Healthy Grilling Tips and Charcoal Choices

When it comes to grilling, charcoal briquettes have some advantages. They burn longer and maintain a consistent temperature. But they also take longer to light and may require the addition of lighter fluid. Because they're made with binding agents like sodium nitrate, they release chemicals into the air that permeates your food. And they produce a lot of ash.
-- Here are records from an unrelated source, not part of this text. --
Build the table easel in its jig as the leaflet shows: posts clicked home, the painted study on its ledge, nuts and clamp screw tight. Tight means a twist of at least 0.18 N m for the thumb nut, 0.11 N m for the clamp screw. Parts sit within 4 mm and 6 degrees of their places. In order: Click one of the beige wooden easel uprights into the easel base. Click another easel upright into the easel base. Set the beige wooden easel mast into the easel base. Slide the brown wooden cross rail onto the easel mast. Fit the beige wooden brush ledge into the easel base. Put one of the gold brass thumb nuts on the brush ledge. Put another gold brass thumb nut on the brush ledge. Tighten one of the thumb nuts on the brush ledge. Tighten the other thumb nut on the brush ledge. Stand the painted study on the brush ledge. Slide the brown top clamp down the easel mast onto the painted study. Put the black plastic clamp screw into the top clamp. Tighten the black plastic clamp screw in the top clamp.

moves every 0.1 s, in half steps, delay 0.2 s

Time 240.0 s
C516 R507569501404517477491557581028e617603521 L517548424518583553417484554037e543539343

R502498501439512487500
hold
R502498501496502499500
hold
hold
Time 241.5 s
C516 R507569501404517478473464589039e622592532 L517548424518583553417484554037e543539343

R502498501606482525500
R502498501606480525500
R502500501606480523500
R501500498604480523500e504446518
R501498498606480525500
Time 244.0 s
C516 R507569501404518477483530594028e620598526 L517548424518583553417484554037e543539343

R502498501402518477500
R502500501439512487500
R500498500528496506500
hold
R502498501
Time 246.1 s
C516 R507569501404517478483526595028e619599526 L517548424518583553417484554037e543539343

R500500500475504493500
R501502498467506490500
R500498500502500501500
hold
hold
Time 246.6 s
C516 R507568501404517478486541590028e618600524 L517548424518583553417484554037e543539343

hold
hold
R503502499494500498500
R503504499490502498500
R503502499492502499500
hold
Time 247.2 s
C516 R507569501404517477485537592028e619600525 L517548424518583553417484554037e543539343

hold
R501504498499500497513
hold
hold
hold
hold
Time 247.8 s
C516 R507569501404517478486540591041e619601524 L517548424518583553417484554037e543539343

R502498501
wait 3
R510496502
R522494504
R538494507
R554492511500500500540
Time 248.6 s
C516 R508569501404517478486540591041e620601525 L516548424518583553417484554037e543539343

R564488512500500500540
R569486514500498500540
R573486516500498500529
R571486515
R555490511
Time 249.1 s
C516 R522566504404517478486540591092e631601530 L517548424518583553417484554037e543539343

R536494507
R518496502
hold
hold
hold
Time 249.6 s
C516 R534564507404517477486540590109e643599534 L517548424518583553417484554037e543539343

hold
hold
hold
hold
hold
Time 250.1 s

Avoid unnecessary exposure to chemicals and air-borne particulate matter by using natural charcoal instead. It's made from real hardwood, it doesn't contain any additives, and it produces little ash. Natural "lump" charcoal is more expensive than briquettes and it does burn faster, but it also lights quicker and burns hotter, so it's ready to use sooner. And it's as close to cooking over wood as you can get.

Natural lump charcoal lends a smokey flavor to foods without the chemical aftertaste, but it's still important to exercise caution. Grilled and smoked meats can contain cancer-causing compounds like heterocyclic amines (HCAs) and polycyclic aromatic hydrocarbons (PAHs).

HCAs are formed when amino acids in meat react with creatine in the presence of high heat (temperatures above 300F, according to the National Cancer Institute) while PAHs are formed when fats and juices from meats drip over an open fire and flame up. These carcinogens are most concentrated in charred meats but can also be found in well-done meats, smoked meats, cigarette smoke, air pollution and unvented fires.

If you liked charred and smoked foods, grill vegetables instead of meats. Plants don't produce the carcinogens that meats do, so you can grill them over an open flame if you wish.

If you do grill meat, follow these 6 tips to reduce the formation of cancer-causing compounds: 

1. Cook meats low and slow (not above 300F).

2. Don't char meats.

3. Choose leaner cuts of meat that cook quickly and drip less fat.

4.  Prevent juices and fat from dripping onto hot coals by cooking meat near hot coals but not directly over them.

5.  Consider grilling meats on a sheet of aluminum foil to shield them from smoke and prevent them from coming into contact with flames.

6.  Marinate, rub, and mix meats before you grill them.

Studies show that garlic, onions, virgin olive oil, rosemary, beer, and wine are all effective at decreasing the formation of PAHs and/or HCAs in meats.

  • Marinate meats for at least 6 hours in a mixture of extra virgin olive oil, red wine, crushed garlic, chopped onions, and fresh rosemary.
  • Rub meats with a mixture of crushed garlic, finely chopped fresh (or dried, ground) rosemary, and extra virgin olive oil, then allow them to sit for a few hours or overnight before grilling.
  • If you're making burgers, mix in some crushed or minced garlic, grated onion, and finely chopped or ground rosemary, then brush them with extra virgin olive just before you grill them.